Here is how I see different levels of storytelling, in the format of an one-hour presentation, could happen in this group.

You can give a Level 0 talk, which is going through someone else’s paper—the storyline is already there. This is perhaps the most basic and involves the least work: you just need to understand it and retell it to others. (I assume as a researcher you already read papers, and this additional work of making it into a presentation would not be too much of an overhead and would only help you understand it better yourself.) And best of all, when the audience asks hard questions, you can just say “I don’t know—not my work.”
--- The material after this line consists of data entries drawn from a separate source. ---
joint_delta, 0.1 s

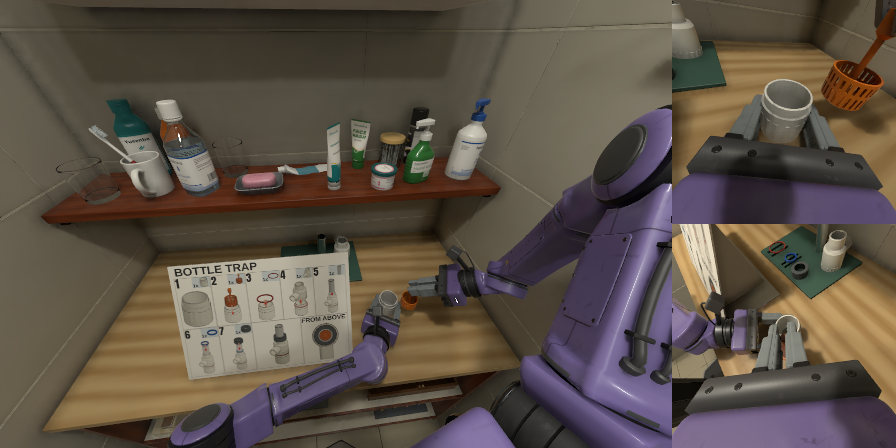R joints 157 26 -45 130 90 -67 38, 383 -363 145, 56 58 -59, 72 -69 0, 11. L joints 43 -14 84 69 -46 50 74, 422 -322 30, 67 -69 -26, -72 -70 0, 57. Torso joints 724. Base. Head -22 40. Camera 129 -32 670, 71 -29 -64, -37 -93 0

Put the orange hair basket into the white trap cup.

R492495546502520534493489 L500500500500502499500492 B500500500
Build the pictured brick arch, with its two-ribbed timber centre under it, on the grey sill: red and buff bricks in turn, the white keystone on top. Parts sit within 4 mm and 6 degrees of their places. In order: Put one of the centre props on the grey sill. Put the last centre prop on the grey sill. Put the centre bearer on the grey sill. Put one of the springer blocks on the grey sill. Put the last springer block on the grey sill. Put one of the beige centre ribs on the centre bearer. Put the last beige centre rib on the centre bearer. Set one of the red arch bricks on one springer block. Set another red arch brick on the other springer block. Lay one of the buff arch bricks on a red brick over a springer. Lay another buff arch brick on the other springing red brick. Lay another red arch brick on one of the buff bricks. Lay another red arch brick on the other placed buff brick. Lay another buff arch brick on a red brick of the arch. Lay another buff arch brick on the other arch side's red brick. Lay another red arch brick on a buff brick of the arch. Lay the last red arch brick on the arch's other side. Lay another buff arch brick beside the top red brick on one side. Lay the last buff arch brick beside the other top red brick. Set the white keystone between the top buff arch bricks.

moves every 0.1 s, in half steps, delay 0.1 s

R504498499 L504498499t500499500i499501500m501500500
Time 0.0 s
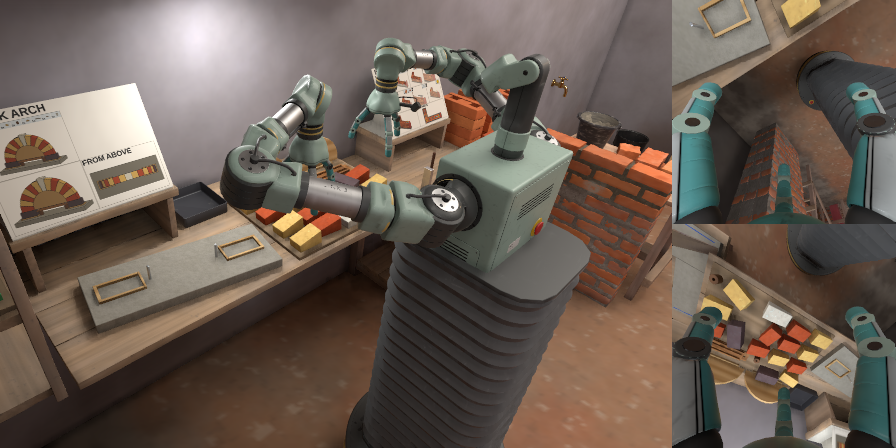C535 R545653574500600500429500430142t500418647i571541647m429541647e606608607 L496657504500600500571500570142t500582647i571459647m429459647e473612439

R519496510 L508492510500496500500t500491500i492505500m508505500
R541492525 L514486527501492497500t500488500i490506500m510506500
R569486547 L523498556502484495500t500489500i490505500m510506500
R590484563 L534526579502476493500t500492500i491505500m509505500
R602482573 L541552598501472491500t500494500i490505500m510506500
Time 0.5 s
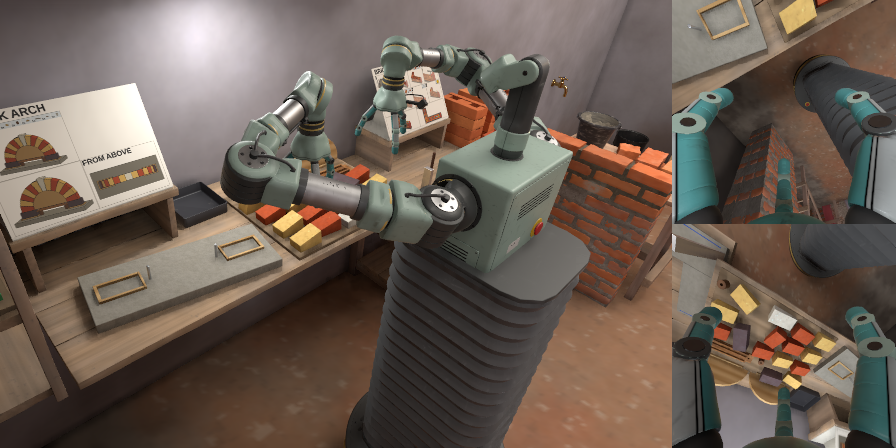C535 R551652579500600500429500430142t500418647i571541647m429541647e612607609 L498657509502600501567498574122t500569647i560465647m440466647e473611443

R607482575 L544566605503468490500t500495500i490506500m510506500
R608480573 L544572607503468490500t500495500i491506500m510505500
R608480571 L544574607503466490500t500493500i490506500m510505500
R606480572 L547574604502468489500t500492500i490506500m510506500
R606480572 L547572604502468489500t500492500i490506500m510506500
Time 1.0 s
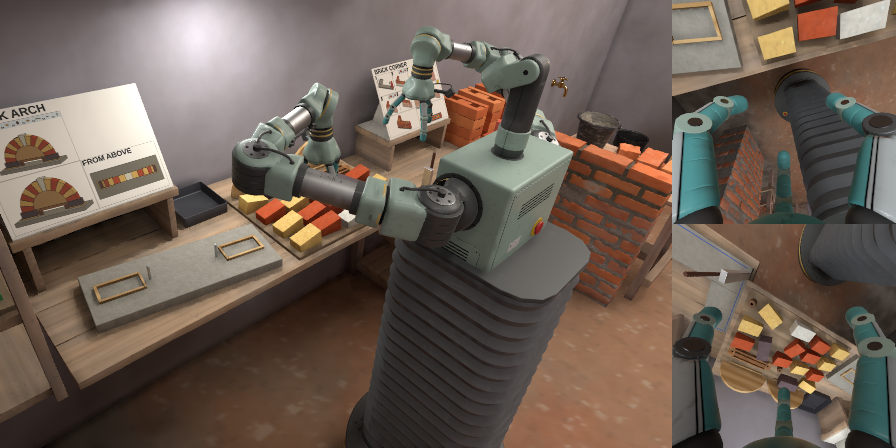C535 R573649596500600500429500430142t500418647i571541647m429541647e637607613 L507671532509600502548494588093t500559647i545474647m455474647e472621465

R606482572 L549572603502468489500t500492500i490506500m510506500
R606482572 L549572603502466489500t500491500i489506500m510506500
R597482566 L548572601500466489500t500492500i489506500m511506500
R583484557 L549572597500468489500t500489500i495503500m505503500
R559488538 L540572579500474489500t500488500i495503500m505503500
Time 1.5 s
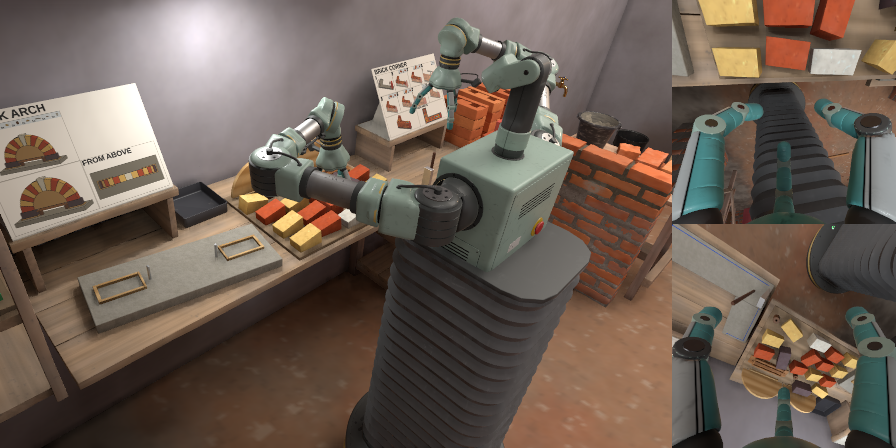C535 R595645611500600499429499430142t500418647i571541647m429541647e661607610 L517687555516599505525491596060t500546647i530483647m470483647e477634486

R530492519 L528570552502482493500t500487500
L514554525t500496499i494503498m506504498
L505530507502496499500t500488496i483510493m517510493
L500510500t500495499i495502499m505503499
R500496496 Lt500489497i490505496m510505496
A Level 1 talk, could mean presenting one of your own papers. The bar is higher because you are expected to know every detail of the project, but also lower because you probably already do. And a good background coverage to lead to the exact problem and idea always helps. If well made, this can become a mini-tutorial on the topic that your paper is about.

Then we have Level 2 talks, which are usually a topic formed by understanding a field (however small it is) thoroughly well, and having in mind a hierarchical chart or spiderweb of a number of fields leading to that particular one. You might be citing multiple papers, drawing connections and coming up with conclusions that are mainly your own.
Q: Do you have a high bar for talks given there?
A: Yes I do. But I also know we all have to start somewhere. And I myself was a horrible presenter not too long ago (likely still am). But we all get better.